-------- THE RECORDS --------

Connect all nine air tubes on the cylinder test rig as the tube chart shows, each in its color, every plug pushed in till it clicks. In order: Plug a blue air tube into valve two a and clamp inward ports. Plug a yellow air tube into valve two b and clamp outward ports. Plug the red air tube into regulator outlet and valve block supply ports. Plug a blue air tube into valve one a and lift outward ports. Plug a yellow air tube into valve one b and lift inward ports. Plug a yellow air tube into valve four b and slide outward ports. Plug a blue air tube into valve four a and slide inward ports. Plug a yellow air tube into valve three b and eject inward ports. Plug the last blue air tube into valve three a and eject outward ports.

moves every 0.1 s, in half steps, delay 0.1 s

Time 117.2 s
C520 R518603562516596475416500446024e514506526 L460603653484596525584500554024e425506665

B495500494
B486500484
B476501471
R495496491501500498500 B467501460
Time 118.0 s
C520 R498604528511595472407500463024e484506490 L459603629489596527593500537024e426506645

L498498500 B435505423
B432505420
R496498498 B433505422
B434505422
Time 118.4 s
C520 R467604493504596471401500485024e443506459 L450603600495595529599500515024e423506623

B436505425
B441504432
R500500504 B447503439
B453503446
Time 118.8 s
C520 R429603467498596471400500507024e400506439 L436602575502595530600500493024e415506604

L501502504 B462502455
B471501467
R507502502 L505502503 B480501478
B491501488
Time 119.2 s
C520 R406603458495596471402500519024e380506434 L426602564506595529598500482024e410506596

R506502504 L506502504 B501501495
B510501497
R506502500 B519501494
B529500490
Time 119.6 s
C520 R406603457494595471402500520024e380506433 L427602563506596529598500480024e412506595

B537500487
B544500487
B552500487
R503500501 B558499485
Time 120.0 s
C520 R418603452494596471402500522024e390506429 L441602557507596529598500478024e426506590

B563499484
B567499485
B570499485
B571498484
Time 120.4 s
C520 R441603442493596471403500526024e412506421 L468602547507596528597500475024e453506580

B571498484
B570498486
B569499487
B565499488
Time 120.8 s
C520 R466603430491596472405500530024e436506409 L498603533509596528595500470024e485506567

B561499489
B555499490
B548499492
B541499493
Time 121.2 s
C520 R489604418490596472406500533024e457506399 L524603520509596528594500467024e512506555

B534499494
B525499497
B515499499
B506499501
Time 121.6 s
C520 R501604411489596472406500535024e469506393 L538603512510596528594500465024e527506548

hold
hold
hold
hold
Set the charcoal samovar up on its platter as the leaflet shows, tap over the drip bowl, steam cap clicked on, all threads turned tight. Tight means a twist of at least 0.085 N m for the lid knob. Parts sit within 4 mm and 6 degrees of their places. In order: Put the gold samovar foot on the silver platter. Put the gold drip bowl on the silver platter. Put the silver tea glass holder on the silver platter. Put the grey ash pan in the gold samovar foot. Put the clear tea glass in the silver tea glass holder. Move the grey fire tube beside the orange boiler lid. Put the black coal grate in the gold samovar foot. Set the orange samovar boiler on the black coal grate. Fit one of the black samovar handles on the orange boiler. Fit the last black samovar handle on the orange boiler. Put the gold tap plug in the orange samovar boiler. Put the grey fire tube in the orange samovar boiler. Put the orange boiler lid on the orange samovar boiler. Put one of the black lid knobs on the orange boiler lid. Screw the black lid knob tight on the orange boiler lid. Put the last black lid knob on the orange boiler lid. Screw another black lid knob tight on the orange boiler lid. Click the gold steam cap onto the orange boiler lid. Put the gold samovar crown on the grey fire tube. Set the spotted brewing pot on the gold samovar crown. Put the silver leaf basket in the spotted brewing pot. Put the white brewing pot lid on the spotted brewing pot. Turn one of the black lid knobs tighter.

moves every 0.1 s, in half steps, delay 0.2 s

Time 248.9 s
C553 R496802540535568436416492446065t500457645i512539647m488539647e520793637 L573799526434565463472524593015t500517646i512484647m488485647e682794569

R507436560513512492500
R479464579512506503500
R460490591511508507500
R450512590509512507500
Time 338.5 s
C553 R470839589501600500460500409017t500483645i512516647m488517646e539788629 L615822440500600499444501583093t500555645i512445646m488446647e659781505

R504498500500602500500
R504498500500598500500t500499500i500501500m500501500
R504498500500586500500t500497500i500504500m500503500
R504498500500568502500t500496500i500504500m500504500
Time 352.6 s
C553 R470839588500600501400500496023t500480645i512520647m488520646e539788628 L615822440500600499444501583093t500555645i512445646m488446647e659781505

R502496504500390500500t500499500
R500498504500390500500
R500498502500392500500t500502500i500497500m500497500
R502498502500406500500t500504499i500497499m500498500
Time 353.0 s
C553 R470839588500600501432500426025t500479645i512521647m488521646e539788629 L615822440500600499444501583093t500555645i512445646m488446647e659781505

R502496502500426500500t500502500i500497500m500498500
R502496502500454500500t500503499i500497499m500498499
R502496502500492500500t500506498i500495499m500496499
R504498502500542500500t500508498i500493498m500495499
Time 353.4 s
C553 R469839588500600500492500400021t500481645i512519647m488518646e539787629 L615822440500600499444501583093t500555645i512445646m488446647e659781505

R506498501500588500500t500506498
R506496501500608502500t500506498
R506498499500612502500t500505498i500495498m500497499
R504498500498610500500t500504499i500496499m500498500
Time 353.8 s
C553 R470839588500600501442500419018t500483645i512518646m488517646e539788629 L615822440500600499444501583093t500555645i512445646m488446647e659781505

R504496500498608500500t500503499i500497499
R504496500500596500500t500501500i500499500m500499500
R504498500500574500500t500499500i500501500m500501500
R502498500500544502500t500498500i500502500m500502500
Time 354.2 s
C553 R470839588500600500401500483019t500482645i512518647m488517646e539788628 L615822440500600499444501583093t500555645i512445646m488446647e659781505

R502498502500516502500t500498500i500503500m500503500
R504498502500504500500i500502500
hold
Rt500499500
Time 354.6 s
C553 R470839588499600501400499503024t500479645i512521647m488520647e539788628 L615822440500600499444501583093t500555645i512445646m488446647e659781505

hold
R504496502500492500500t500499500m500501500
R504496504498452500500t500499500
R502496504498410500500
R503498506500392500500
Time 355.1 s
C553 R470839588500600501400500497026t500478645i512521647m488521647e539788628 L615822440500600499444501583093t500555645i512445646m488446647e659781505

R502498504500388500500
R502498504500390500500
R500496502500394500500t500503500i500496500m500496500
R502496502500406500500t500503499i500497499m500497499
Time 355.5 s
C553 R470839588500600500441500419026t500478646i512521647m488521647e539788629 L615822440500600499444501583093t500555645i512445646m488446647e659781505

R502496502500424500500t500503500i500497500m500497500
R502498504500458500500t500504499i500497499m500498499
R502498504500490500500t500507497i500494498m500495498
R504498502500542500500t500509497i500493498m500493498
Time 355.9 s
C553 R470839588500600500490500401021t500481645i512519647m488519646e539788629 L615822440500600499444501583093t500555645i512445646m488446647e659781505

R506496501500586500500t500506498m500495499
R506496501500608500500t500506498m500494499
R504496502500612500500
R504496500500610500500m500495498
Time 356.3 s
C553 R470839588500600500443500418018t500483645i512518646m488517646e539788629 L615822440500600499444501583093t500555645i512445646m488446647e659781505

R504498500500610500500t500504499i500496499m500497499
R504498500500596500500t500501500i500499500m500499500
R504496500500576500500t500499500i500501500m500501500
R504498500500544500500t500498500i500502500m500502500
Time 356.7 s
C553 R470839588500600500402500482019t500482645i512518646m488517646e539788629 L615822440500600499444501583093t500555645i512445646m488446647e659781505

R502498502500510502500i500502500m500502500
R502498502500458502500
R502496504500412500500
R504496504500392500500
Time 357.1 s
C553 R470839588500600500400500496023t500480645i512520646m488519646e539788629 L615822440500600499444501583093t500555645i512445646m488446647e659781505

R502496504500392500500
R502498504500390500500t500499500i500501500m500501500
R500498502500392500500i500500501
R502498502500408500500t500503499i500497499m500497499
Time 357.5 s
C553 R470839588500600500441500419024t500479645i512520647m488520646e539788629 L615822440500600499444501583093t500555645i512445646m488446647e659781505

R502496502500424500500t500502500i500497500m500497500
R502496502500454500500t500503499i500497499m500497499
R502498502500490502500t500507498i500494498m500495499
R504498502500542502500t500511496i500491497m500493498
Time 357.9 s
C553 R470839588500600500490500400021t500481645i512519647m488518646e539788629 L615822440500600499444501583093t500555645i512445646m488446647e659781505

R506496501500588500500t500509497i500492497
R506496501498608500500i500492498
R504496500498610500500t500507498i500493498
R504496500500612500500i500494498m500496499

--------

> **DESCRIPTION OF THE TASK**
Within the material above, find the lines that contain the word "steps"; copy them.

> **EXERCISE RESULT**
moves every 0.1 s, in half steps, delay 0.1 s
moves every 0.1 s, in half steps, delay 0.2 s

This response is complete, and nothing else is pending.